After a couple of hours, Honey was done. He called me upstairs and said, "lets get some of your preliminary info out of the way until you get your W-2's." First question: What is your filing status? Oh, crap. My heart is pounding. My hands are sweating. I wonder how much money I have in my checking account? F***ing taxes!!! G$# D*%~ government! Sh^#!
It's funny that you mention taxes. My wife & I still haven't received our
tax info from, her current and my former job. My palms are sweating also.
While working for the City, I've used the same accountant for almost 10
years, and will use him again this year, but we'll see about next year.
Hope everything works out on your end! I've often heard it mentioned that
the only certainties in life are Death & Taxes, seems to ring true.
I've been filing on-line for the last few years, and so far so good (though
I almost screwed it up last year). This year will be a little more
complicated because I changed jobs, but oh well. Taxes are an annoyance,
but I've managed to avoid freaking out about them (though I'm usually not
actually doing them until late March or early April--I certainly do
procrastinate through the whole process--I guess that's my protest: I've
usually under-withheld, so I figure the government isn't getting the rest
of the money I owe until I can't help but give it to them!
Good luck, honey! Maybe you'll get a little back this year.
I hate that time of the year (filing taxes). My biggest joy in completing
the tast is seeing how much money the gov't is going to give me back.

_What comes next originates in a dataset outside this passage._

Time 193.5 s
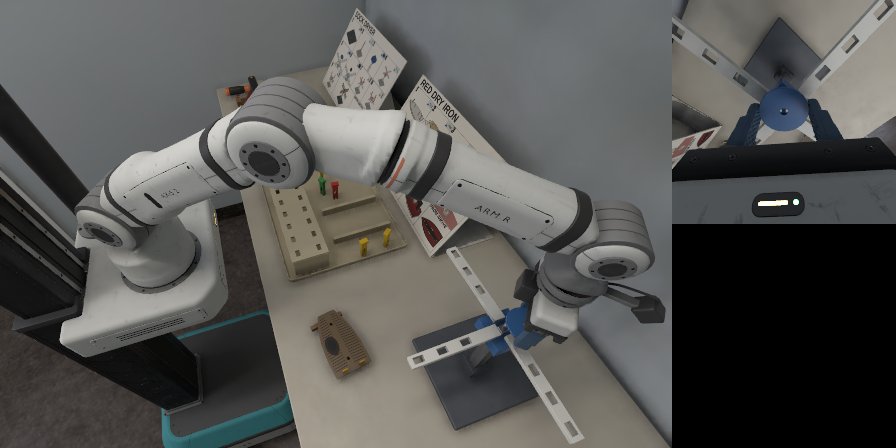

UK tax returns also have to be in by the end of this month, and my accounts
are in a terrible mess. Every year I swear I'll be more organised; this
year I even started last summer, but it's almost the end of January and
they're worse than ever.
Is the lack of using "to be" Pennsylvanian? Lovey does it all the time and
it urks the s*&t out of me!!! I'm constantly shouting, "You forgot the TO
BE!!!".
Same same up here in Canada. This is the first year in a long time that I
will have to pay taxes because of the sublet I'm over the threshold. It's
only a hundred bucks but it still annoys me because they have already
extracted 12% of what I spent for GST/PST. Still we have our health plan
and the infrastructure is not coming apart so I have very little to
complain about.
My father used to do mine when he was still alive. After he died, I've
been using the free tax preparation help offered at my local library, which
is done by retired professional accountants. They even file it
electronically for me, too.
Catty, you've got to email your representative and senators about my Tax
Simplification Plan. Which states the first $50K of income is exempt from
federal income tax. Payroll tax will still be assessed. We do this after
rescinding the initial Bush tax. This will be fair to all.
Oh damn. I forgot it was that time of year again. When I was a single mom
working full-time, the Earned Income Tax Credit really helped us. I don't
know what the EIC laws are now, because they change the laws every year,
but it's worth checking to see if you qualify.
I confess, we pay another to figure it out. Like you, my husband owns his
own business, and it gets complicated.